ELLA (from Wang and Zhou 2025) is a recently published Python package for SVG testing. There are many different mathematical frameworks for SVG testing. Perhaps the most widely used is exemplified by another package, SPARK (from Sun et al 2020), which tests for spatial variation in gene expression by testing for non-zero covariance in expression between spatial points. ELLA, on the other hand, explicitly models transcript count as a function of spatial position. SVG testing is performed by a likelihood ratio test against a reduced model without spatial terms. This makes ELLA similar to wispack insofar as both model count as a function of spatial position. However, like SPARK and other SVG testing tools, ELLA is unable to make between-group comparisons, i.e., to test for FSEs. ELLA’s modeling also differs from wispack’s modeling in that wispack models count as a function of spatial position using spatial parameters (rate, transition point, and transition slope), while ELLA models count as a linear combination of pre-defined spatial basis functions. These basis functions are beta distributions describing component count distributions.

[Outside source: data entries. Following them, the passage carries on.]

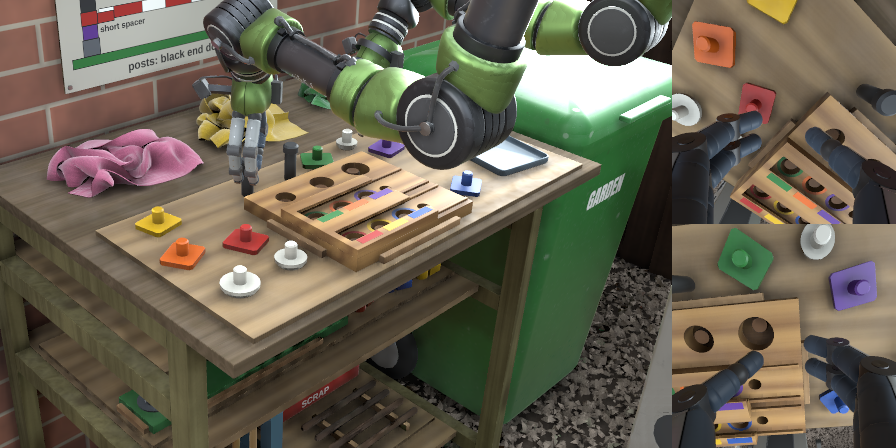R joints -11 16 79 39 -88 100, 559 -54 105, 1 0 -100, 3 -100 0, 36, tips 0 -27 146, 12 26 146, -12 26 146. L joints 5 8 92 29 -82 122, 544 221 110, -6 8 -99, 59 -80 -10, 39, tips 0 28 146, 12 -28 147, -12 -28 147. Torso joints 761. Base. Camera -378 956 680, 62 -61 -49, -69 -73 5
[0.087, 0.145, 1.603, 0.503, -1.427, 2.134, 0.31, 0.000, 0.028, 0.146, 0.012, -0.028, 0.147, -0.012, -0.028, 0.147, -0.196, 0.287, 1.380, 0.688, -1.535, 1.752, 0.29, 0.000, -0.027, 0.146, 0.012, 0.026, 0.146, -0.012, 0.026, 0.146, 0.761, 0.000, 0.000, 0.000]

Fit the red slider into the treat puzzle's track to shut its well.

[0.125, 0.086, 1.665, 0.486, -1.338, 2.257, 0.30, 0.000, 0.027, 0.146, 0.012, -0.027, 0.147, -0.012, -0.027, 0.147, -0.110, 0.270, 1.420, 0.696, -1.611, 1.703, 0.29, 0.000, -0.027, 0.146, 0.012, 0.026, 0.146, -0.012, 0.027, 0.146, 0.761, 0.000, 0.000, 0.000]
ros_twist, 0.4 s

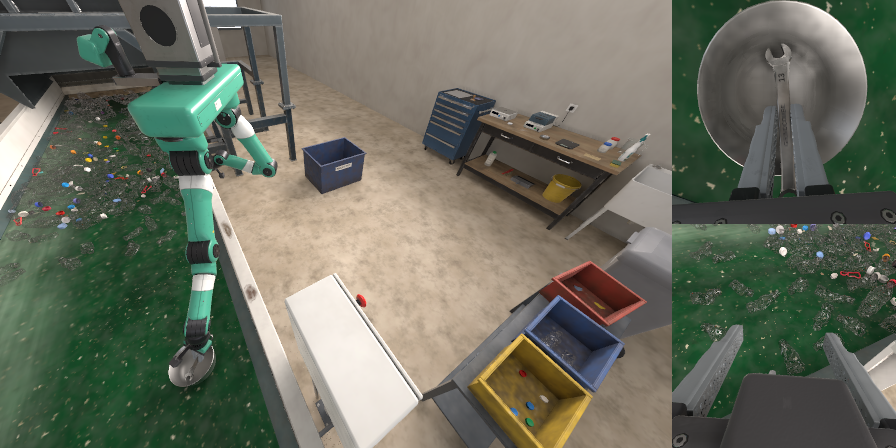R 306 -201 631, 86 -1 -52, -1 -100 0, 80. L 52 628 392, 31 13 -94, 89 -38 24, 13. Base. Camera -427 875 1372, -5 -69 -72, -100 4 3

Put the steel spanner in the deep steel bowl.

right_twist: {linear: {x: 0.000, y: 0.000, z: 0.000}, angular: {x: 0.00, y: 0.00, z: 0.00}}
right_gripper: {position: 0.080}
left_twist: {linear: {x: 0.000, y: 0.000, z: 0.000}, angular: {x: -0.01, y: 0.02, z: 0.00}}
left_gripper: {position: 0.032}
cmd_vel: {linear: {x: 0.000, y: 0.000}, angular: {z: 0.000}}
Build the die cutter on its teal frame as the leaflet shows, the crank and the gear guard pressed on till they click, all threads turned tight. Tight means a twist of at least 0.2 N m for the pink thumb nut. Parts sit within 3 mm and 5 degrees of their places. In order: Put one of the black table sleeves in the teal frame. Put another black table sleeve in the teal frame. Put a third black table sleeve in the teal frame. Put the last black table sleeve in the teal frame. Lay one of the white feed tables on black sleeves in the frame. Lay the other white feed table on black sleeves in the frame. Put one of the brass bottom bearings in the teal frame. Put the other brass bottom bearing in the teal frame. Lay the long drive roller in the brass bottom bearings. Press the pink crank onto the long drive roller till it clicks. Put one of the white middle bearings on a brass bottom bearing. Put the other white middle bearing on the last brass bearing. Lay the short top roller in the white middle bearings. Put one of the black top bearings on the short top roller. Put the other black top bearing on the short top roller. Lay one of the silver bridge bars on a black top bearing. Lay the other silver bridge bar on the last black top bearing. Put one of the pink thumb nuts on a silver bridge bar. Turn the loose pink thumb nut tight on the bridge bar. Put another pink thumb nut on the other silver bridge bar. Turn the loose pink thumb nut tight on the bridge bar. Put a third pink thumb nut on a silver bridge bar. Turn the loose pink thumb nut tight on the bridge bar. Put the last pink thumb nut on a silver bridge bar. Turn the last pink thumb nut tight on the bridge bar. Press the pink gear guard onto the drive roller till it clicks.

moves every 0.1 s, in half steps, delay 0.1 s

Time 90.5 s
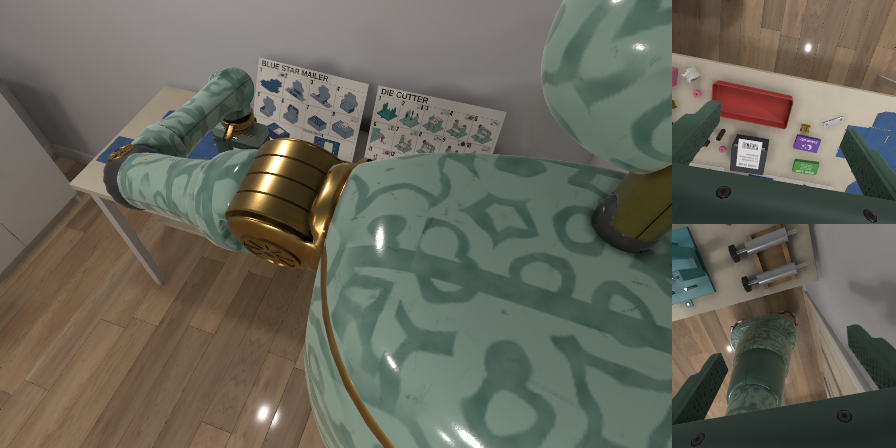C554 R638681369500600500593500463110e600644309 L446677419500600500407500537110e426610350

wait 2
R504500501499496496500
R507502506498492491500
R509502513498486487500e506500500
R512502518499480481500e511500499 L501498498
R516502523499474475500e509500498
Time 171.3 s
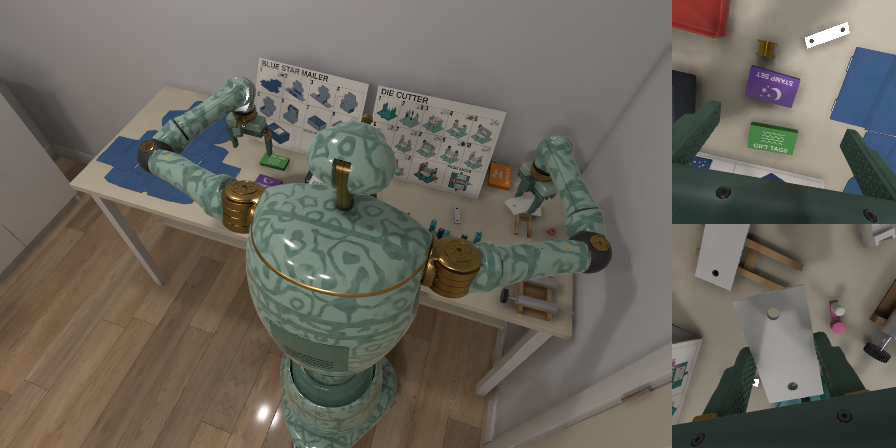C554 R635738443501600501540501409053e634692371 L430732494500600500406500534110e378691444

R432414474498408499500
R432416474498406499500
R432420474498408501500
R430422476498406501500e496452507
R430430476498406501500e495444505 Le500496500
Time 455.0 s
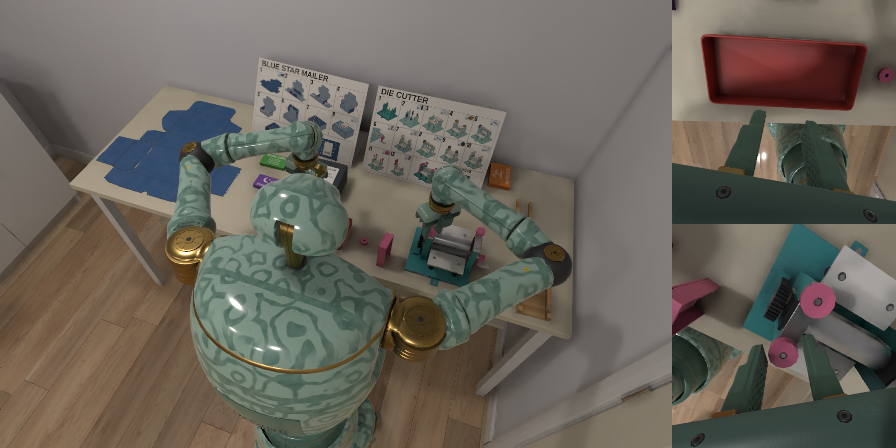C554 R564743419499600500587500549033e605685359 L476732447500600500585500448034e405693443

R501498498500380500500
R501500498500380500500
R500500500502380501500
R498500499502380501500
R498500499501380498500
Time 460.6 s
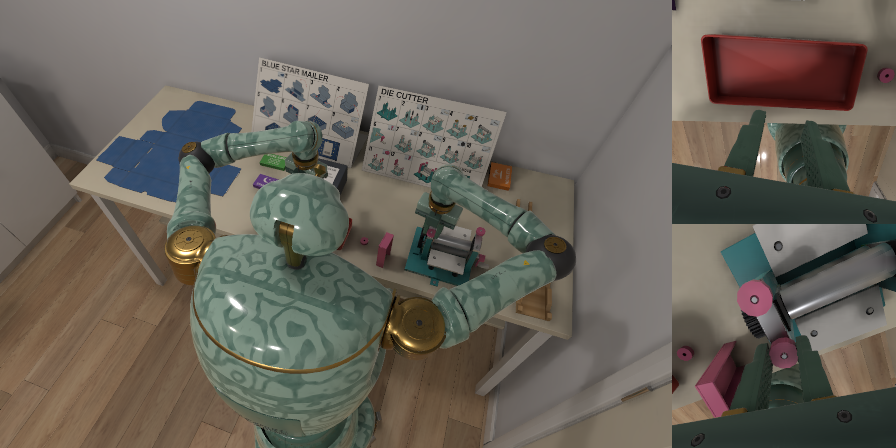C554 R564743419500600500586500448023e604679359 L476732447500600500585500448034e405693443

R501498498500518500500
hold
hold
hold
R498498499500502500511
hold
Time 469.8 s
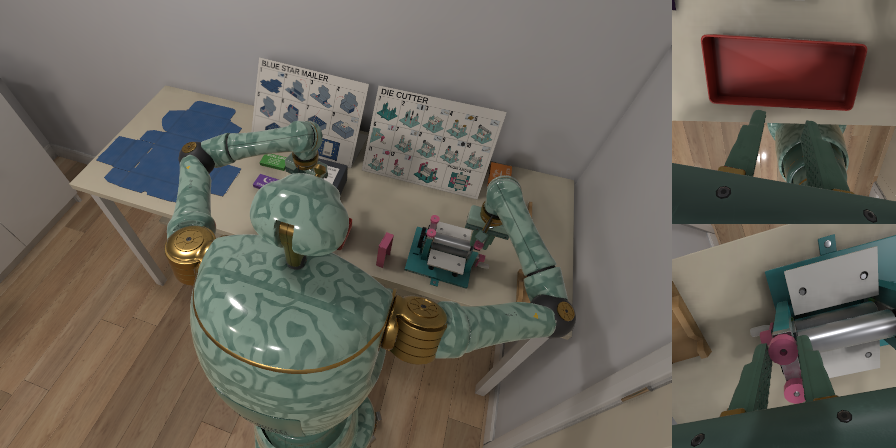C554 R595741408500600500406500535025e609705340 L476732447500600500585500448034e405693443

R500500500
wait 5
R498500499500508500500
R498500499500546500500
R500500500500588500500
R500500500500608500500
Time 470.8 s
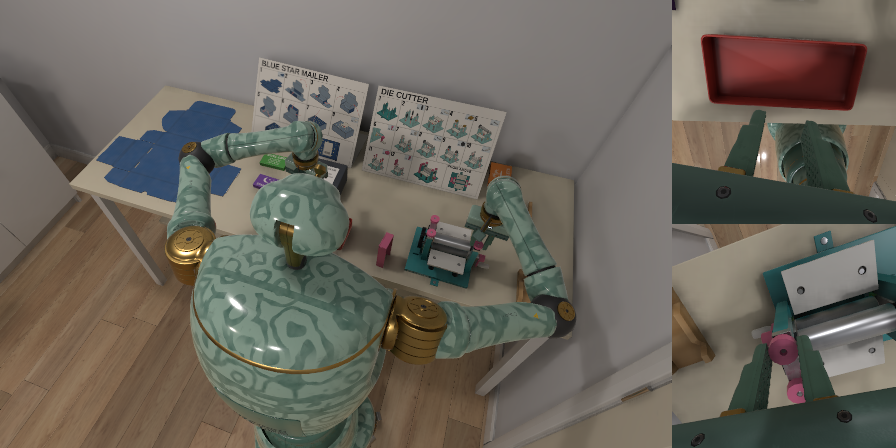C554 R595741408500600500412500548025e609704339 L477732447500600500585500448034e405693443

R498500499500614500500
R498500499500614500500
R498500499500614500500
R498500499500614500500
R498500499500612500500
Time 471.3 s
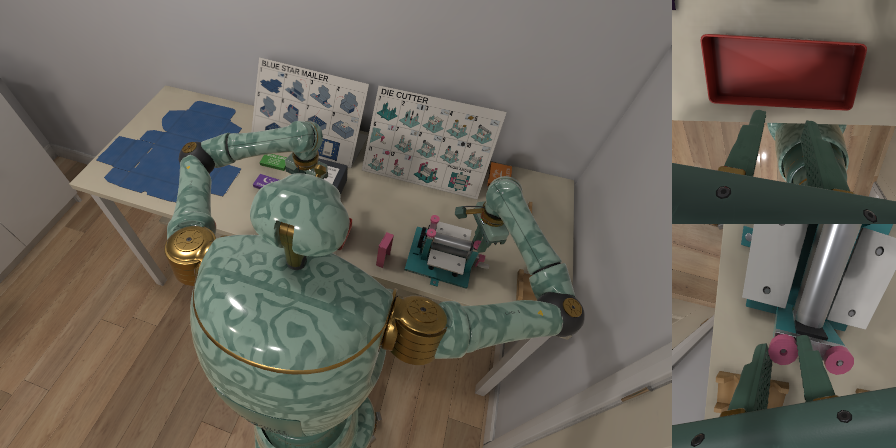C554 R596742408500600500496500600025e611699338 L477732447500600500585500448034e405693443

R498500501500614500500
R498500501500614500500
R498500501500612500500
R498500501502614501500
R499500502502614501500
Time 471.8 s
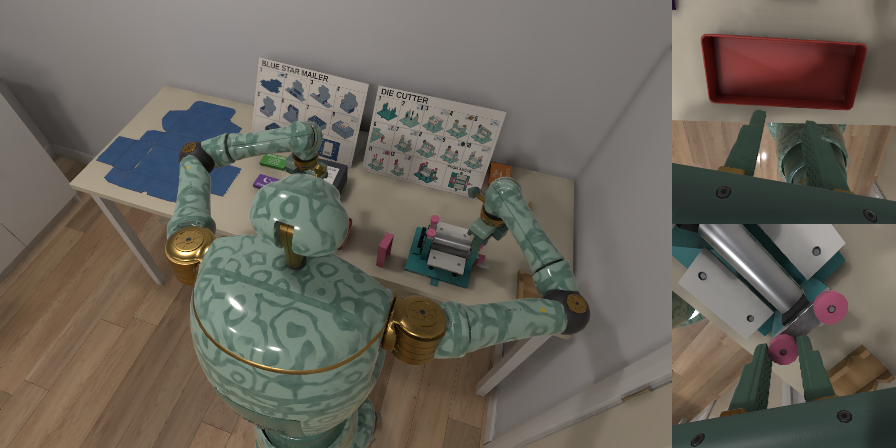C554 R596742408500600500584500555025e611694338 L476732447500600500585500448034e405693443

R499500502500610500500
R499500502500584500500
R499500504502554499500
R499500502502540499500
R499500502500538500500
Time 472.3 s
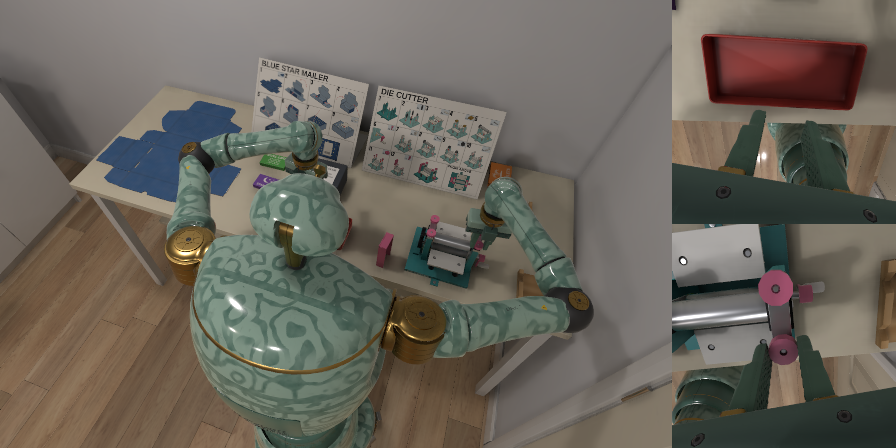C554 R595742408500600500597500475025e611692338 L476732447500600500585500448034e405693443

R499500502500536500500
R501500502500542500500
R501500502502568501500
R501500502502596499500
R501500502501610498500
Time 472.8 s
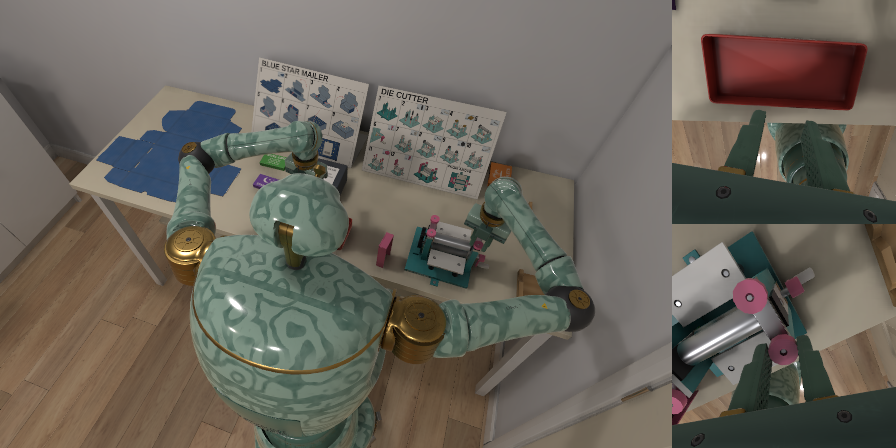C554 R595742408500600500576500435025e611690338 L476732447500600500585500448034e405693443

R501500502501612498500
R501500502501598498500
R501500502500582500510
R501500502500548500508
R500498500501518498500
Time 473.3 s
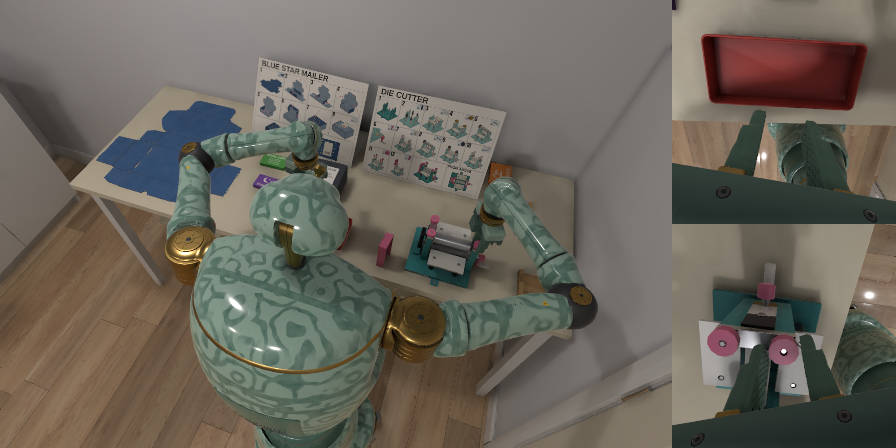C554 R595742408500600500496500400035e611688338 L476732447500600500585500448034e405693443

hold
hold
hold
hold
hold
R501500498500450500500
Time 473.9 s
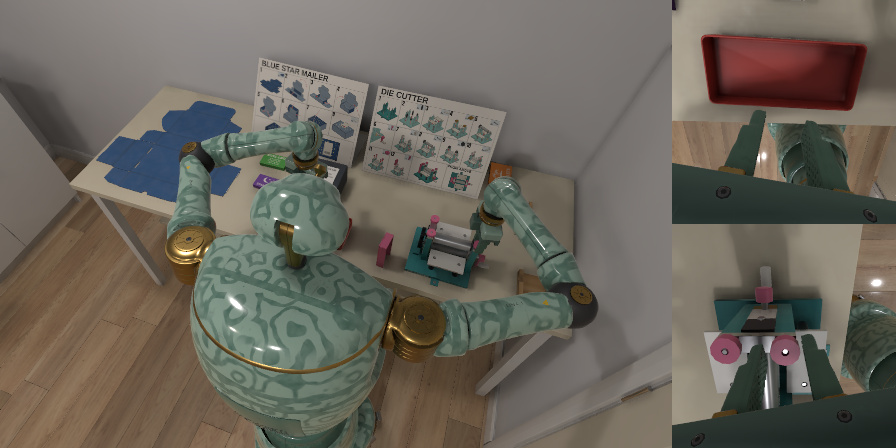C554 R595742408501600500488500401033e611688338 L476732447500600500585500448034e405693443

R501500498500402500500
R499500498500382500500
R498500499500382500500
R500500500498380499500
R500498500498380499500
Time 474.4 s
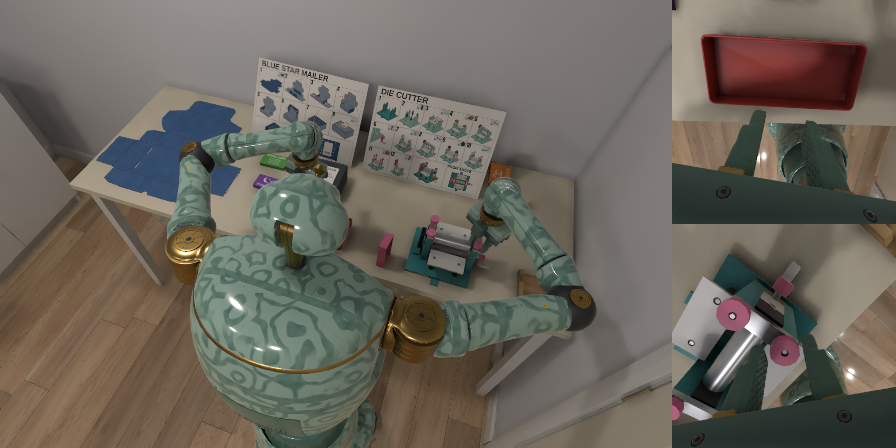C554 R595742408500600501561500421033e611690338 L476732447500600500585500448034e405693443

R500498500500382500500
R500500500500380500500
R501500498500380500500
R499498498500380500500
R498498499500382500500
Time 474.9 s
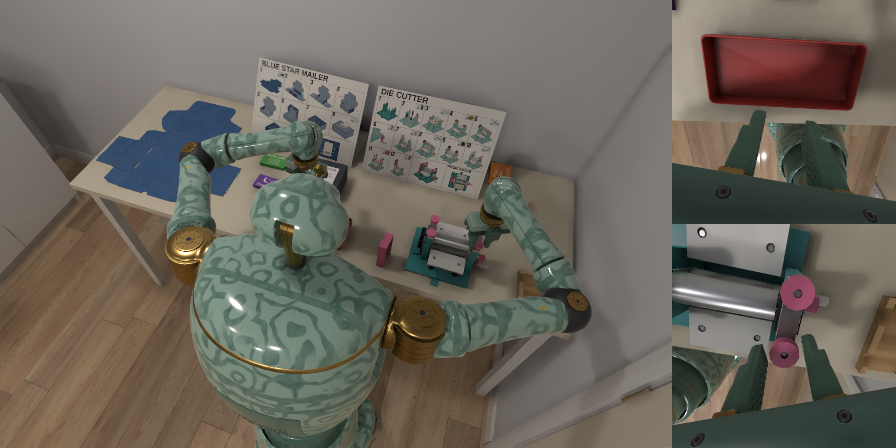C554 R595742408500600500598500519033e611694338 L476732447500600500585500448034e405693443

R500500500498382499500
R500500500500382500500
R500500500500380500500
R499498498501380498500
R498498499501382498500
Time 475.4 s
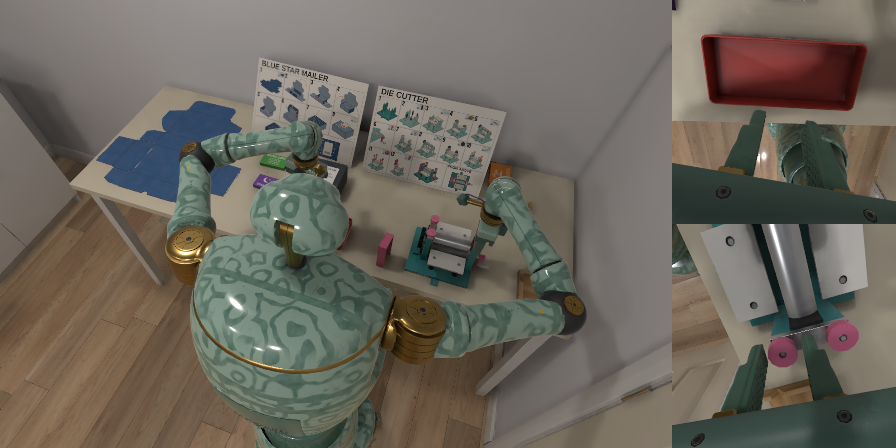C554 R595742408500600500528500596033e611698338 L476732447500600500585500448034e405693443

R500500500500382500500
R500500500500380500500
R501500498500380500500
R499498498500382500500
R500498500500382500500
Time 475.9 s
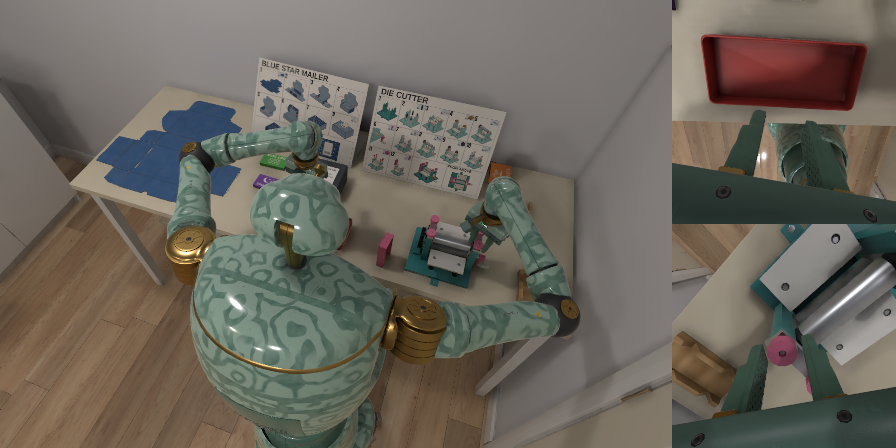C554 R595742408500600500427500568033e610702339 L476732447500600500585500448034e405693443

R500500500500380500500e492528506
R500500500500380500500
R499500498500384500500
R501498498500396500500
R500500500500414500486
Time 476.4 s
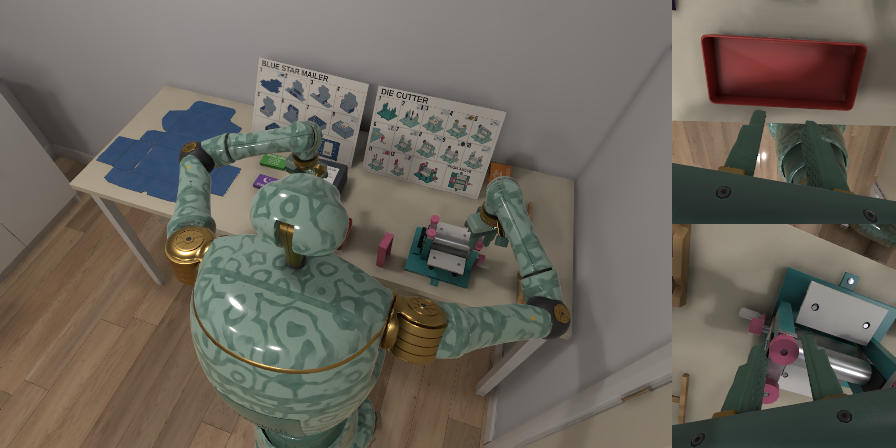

As ELLA is a Python package, we need to integrate it into our R-based benchmarking pipeline with the reticulate package:

# Set up virtual python environment for reticulate, in bash (terminal): 
#   python3 -m venv ~/.virtualenvs/r-reticulate
#   source ~/.virtualenvs/r-reticulate/bin/activate
#   pip install --upgrade pip

# Load reticulate
library(reticulate)

# Set up virtual Python environment
use_virtualenv("/your_working_directory/.virtualenvs/r-reticulate", required = TRUE)

# Install required Python packages
py_install(
    c(
      "numpy",
      "pandas",
      "matplotlib",
      "scipy",
      "scikit-learn",
      "torch",
      "tqdm",
      "ipdb",
      "rpy2"
    ), 
  pip = TRUE
  )

With a virtual Python environment set up, we can now install and load ELLA. Note that we are using the original ELLA version (branch ella1), not the most current.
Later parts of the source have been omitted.